Mrs. Hollenbeck leaned down and looked into the car, past me and towards my mother and said: “If Pearl’s not going to be able to practice, then it might be best if she stopped taking lessons.”

There it was. My plan worked. Yet I felt slightly reprimanded. I almost wanted to start practicing again to make her happy. The pretty-shoes compliment seemed to drift away from me and I was sitting there next to my mother with a violin in my lap, wondering where that feeling had gone.

So rehearsal, even now, with Brian, the man I’m married to isn’t always fun. Old feelings of being trapped in the drafty auditorium of an old hospital revisit me within the warm and quiet confines of a Superior Street rehearsal room. My moments of frustration, too, become apparent when I don’t learn songs quickly enough or when I can’t find the beat that would best suit a song. Rehearsal isn’t always fun. Many times it’s just boring. I remember watching a DVD of the Rolling Stones in a studio rehearsing one of their songs and after about minute I got bored. They keep starting the song over and over again. Mick tells them the beat is too slow or Keith has entered too late. And they start again. And then again. Then I realized something: rehearsals are dull regardless of who’s playing. The reality of rehearsal, a reality that I didn’t understand when I was twelve, is that it can be a slow, dull process. It’s a slow, dull process of finding how a song goes together, discovering where the beats go, listening to how the others in the room sound, and learning to find one’s place in the mix.

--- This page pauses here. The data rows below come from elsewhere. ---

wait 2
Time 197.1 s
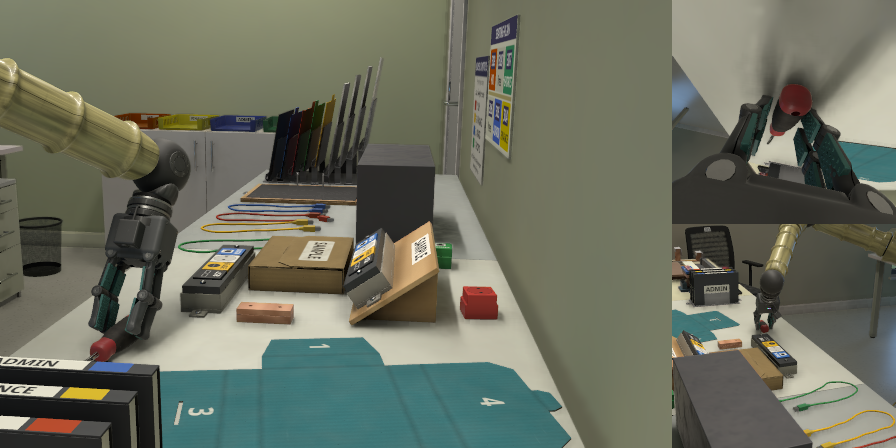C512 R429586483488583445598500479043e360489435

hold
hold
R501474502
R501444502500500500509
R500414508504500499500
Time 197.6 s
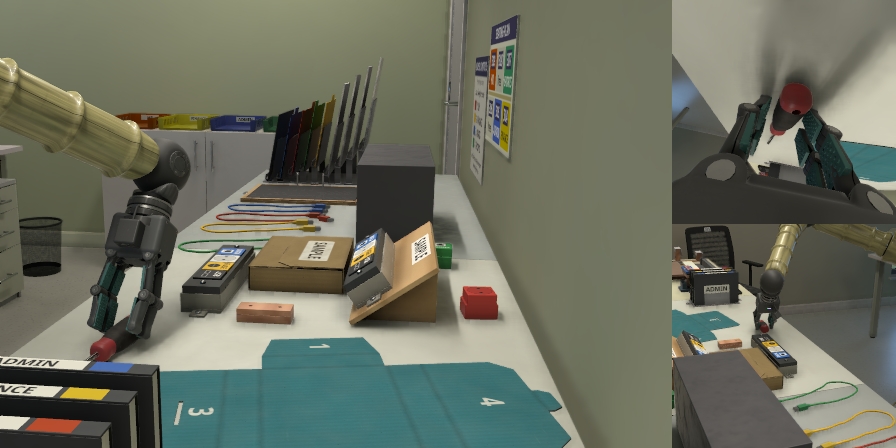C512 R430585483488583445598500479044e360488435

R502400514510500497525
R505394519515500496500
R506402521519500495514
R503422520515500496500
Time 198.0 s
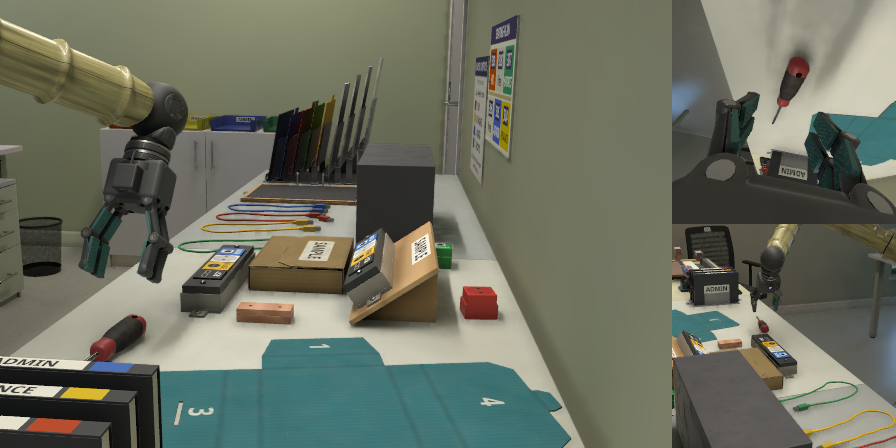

It comforted me to learn that other bands, including famous ones, didn’t always like rehearsal either. Andy Summers wrote in his book that the Police “were never the most well rehearsed band.” I know now why they wouldn’t be. In rehearsal, one has to be able to resolve disagreements. If I disagree with Brian about how to play a song, we have to find a point of consensus in order to move forward and just be able to play the song. The challenge is to be able to communicate the differences and resolve them. Sometimes that’s easy for us. Sometimes it’s not.

But we keep rehearsing. Three hours a week, once a week, at a Superior Street rehearsal space. We haul all our gear there, loaded into a four door Japanese sedan. And we rehearse. And sometimes we fight. And I get tired. He gets cranky. And usually I’m thirsty and sometimes, too hot. We play the songs we know, I try to learn the new ones Brian has written and we fight about the guitar pedals he uses and then we stop. We pack up our gear again and load it out. The next week we come back and do it again.

And yet, it’s crucial to playing live. Rehearsal only makes sense once you’ve been on stage (something else I didn’t understand when I was twelve). After I leave the stage I realize that without the rehearsal there would be no smooth performance. No song sounds effortless on stage unless it’s been rehearsed. I discover the point of rehearsal, later at the bar, getting a drink. Oh, I think, rehearsal paid off.

Now I rehearse less reluctantly then when I was twelve, more enthusiastically then I when I first began the drums, and more devotedly than I ever rehearsed the violin. For better or worse, I can credit the violin with giving me the early training to be able to learn the drums when I was older – at least, that’s what my friend Lisa tries to tell me. It gave me much and I’m grateful to it all. But generally speaking, despite all this wisdom, I still hate rehearsing.